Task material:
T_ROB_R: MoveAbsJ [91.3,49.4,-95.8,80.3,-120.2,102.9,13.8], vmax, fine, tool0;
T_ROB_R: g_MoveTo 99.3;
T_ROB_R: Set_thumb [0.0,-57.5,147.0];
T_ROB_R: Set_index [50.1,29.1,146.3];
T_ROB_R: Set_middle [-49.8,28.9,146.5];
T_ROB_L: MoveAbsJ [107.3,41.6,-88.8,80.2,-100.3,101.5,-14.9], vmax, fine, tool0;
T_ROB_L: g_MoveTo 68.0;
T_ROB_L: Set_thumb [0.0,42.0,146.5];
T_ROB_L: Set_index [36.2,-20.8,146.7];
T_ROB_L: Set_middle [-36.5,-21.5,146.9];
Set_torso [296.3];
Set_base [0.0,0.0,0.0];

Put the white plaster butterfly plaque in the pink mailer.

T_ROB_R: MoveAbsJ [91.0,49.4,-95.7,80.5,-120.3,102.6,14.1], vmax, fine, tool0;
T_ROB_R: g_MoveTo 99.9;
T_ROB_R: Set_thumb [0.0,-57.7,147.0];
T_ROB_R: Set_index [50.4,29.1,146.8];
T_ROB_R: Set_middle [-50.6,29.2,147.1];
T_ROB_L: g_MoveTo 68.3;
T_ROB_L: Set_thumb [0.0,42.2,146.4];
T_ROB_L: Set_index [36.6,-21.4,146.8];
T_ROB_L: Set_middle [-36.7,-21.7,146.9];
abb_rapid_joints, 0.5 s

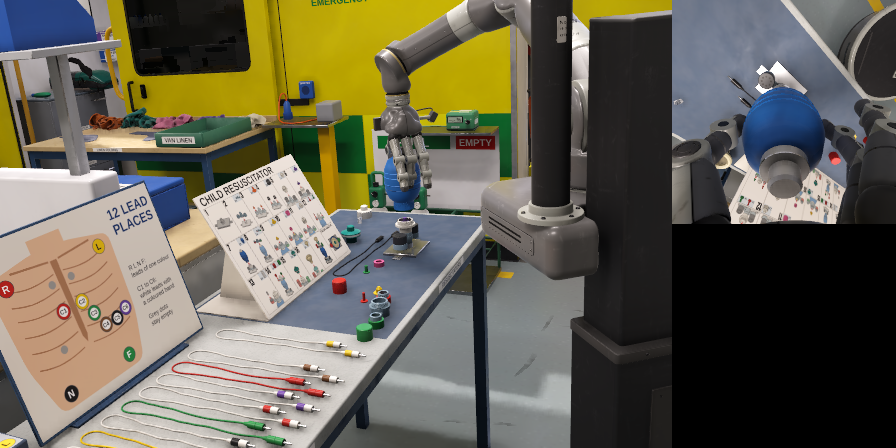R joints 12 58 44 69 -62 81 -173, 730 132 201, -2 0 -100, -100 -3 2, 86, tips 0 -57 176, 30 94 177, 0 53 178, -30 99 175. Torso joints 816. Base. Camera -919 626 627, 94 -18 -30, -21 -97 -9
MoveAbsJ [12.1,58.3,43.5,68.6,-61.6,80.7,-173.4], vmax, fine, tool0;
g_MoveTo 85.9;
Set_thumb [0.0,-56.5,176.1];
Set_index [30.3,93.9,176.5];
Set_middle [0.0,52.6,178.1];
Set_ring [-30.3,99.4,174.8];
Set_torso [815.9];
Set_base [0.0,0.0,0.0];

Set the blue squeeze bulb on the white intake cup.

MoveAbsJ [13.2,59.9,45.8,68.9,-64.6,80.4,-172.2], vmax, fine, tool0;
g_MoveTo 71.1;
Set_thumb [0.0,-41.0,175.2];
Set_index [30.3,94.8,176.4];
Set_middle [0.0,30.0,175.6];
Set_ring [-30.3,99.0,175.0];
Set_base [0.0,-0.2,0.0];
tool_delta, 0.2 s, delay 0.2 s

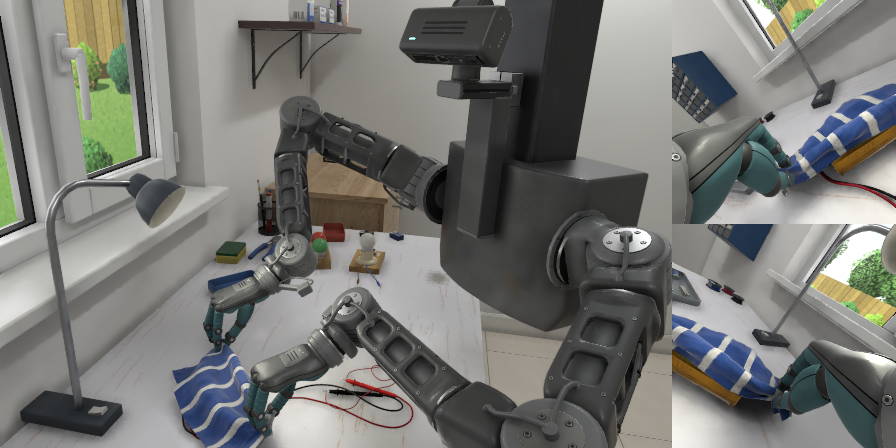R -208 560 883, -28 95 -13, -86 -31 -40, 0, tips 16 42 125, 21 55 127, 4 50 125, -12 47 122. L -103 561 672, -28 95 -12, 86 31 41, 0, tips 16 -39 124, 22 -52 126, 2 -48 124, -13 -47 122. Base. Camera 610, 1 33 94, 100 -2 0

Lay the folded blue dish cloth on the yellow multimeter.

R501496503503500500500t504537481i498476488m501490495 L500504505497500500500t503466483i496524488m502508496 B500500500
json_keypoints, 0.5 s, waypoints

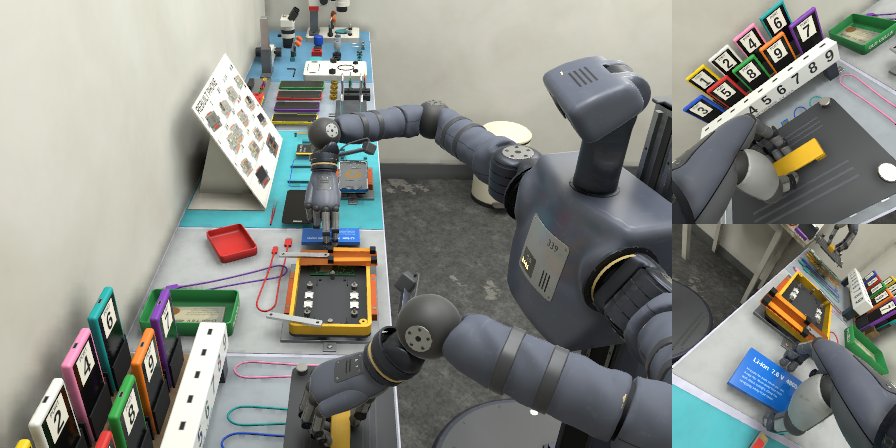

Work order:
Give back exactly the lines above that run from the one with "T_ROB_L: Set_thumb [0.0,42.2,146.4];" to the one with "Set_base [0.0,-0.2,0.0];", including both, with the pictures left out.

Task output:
T_ROB_L: Set_thumb [0.0,42.2,146.4];
T_ROB_L: Set_index [36.6,-21.4,146.8];
T_ROB_L: Set_middle [-36.7,-21.7,146.9];
abb_rapid_joints, 0.5 s

R joints 12 58 44 69 -62 81 -173, 730 132 201, -2 0 -100, -100 -3 2, 86, tips 0 -57 176, 30 94 177, 0 53 178, -30 99 175. Torso joints 816. Base. Camera -919 626 627, 94 -18 -30, -21 -97 -9
MoveAbsJ [12.1,58.3,43.5,68.6,-61.6,80.7,-173.4], vmax, fine, tool0;
g_MoveTo 85.9;
Set_thumb [0.0,-56.5,176.1];
Set_index [30.3,93.9,176.5];
Set_middle [0.0,52.6,178.1];
Set_ring [-30.3,99.4,174.8];
Set_torso [815.9];
Set_base [0.0,0.0,0.0];

Set the blue squeeze bulb on the white intake cup.

MoveAbsJ [13.2,59.9,45.8,68.9,-64.6,80.4,-172.2], vmax, fine, tool0;
g_MoveTo 71.1;
Set_thumb [0.0,-41.0,175.2];
Set_index [30.3,94.8,176.4];
Set_middle [0.0,30.0,175.6];
Set_ring [-30.3,99.0,175.0];
Set_base [0.0,-0.2,0.0];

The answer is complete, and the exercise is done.